Some results of the Chinese paper mentioned above, which was published in July 2020.

The image above, which contains some of the results in their paper, shows that Zn-Br technology, when used in this manner, has the potential to have specific energy and power values that can rival even modern lithium ion technology. Furthermore, the cost of all of the materials involved here is relatively low, although these Chinese experiments did use a fancier carbon electron for their positive electrode.

Looking at what the Chinese did, I wondered if it would be possible to create a battery that reproduces their results, with some materials I could find online. I found a carbon felt from ceramaterials with high conductivity and surface area, you can buy an A4 sized sample for less than 50 USD and coupled this with some conductive HDPE, a copper mesh and copper tape. Since zinc can be plated onto carbon felt as well (see here) I decided to go with a construction mechanism where both of my battery electrodes will be constructed from the same material. For the separator I decided to go with a fiberglass separator, the best one I could find for the purpose was this tissue.
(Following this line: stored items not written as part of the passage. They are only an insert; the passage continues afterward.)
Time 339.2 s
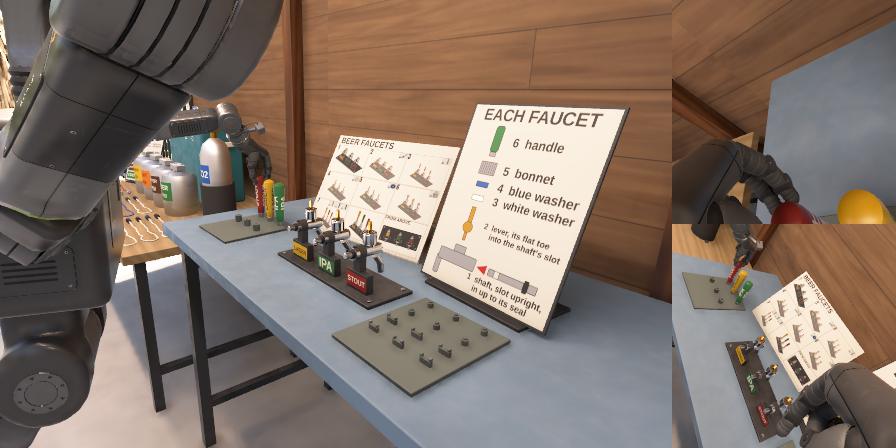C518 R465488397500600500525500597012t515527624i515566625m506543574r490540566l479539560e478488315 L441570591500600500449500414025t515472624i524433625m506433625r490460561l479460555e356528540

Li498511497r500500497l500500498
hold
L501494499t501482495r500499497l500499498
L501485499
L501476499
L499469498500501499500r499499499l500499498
In order to enclose the battery I decided to go with some shrink tubing, since I could easily seal the ends with a little bit of heat.

You can see my fully assembled 1 cm squared electrodes. I left a bit uncovered on the one to the left so that you can see all the layers.
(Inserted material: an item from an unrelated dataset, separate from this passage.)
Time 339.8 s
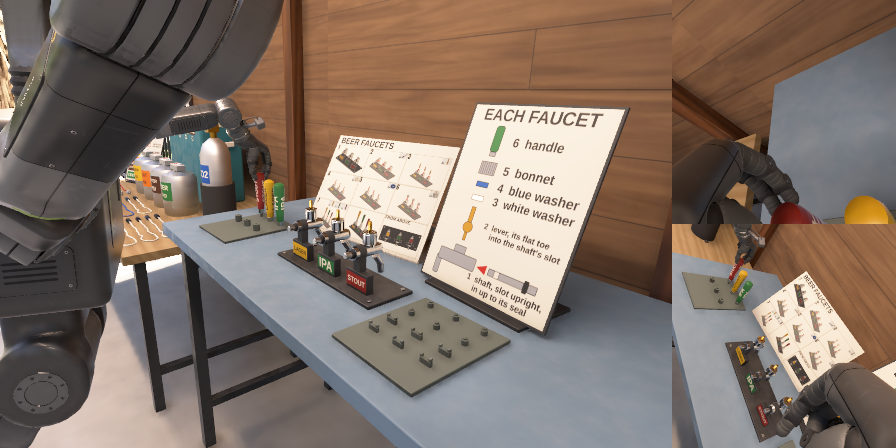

The electrodes are made by heat pressing HDPE to the carbon felt using a regular iron (with some wax paper to prevent it from sticking to the iron) then heat pressing the copper mesh onto the HDPE, then putting the copper tape on the mesh and finally pressing another layer of HDPE to seal all the components in. The resistance measured between the copper and the felt in these electrodes should be lower than 1 ohm, meaning you should be easily able to measure continuity between them.

To build a battery two of these electrodes are put together with 4 layers of the fiber glass between them – it’s pretty large pore so using 1 or 2 layers often caused shorting issues between the carbon felt electrodes – and then placing that inside the shrink tubing. I then sealed the sides of the tubing using a regular iron to ensure everything was enclosed.

The next step is to prepare the solution, for which I used a class A 10mL volumetric flask and prepared a 0.5M solution of Zinc Bromide and tetrabutylammonium bromide (TBAB). Notice that I used tetrabutyl, not tetrapropyl, since this is more readily available. Both of these substances were bought on ebay or amazon, although they are more expensive than they would if you bought them in bulk quantities. The solution is then injected into the tubing using a needle and the hole is then sealed using regular electrical tape (usually I open to holes to allow air to go out of one). The above solution had some solubility problems (the TBAB wouldn’t go into solution at this concentration) so some of my future experiments will test out different concentrations.

Finished battery
Cross-section of a battery cut through the middle after assembly

I have already started testing some of these batteries and look forward to sharing some of their actual electrochemical results within a future post. As a sneak peak I can tell you that the coulombic efficiency of these cells is greater than 92%. But you will see much more, including charge/discharge curves and other tests, really soon!